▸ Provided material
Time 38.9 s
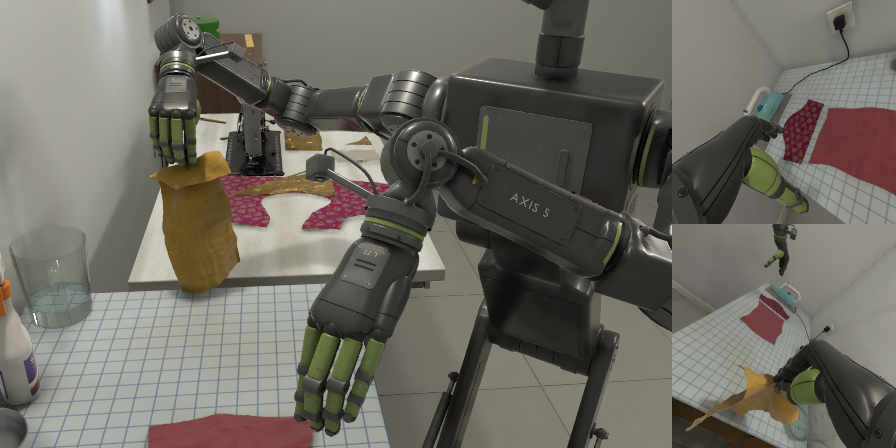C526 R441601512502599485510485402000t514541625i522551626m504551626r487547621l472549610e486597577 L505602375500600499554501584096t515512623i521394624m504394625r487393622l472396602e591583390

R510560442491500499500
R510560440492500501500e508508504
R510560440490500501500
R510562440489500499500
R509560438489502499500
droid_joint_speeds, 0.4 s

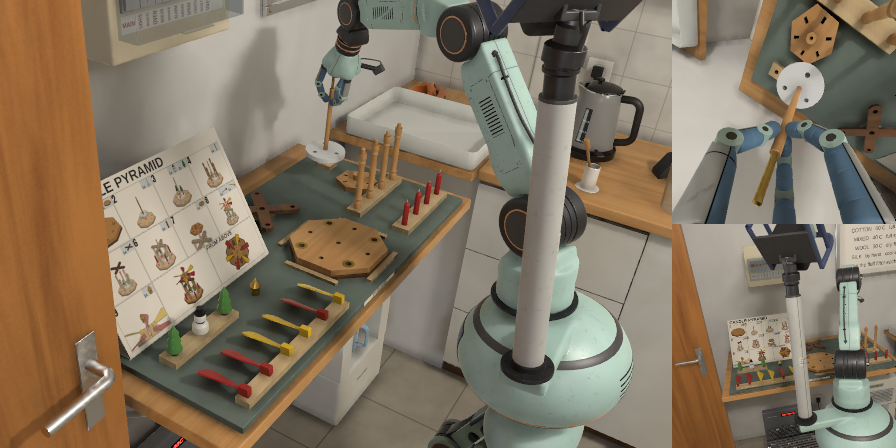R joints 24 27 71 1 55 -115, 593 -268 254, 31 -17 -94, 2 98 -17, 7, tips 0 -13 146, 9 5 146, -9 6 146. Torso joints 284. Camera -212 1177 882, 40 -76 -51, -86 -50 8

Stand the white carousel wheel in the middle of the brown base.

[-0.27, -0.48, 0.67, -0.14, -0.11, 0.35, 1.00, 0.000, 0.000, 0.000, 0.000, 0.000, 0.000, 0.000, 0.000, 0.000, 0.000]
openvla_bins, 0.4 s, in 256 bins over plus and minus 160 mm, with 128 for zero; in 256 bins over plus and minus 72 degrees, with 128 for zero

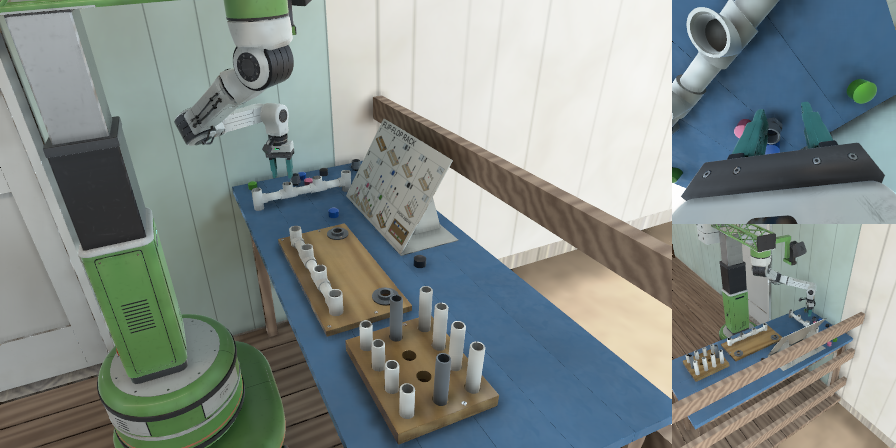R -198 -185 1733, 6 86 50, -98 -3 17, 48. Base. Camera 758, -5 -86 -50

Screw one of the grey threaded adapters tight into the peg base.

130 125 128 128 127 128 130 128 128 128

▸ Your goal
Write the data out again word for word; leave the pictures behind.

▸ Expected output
Time 38.9 s
C526 R441601512502599485510485402000t514541625i522551626m504551626r487547621l472549610e486597577 L505602375500600499554501584096t515512623i521394624m504394625r487393622l472396602e591583390

R510560442491500499500
R510560440492500501500e508508504
R510560440490500501500
R510562440489500499500
R509560438489502499500
droid_joint_speeds, 0.4 s

R joints 24 27 71 1 55 -115, 593 -268 254, 31 -17 -94, 2 98 -17, 7, tips 0 -13 146, 9 5 146, -9 6 146. Torso joints 284. Camera -212 1177 882, 40 -76 -51, -86 -50 8

Stand the white carousel wheel in the middle of the brown base.

[-0.27, -0.48, 0.67, -0.14, -0.11, 0.35, 1.00, 0.000, 0.000, 0.000, 0.000, 0.000, 0.000, 0.000, 0.000, 0.000, 0.000]
openvla_bins, 0.4 s, in 256 bins over plus and minus 160 mm, with 128 for zero; in 256 bins over plus and minus 72 degrees, with 128 for zero

R -198 -185 1733, 6 86 50, -98 -3 17, 48. Base. Camera 758, -5 -86 -50

Screw one of the grey threaded adapters tight into the peg base.

130 125 128 128 127 128 130 128 128 128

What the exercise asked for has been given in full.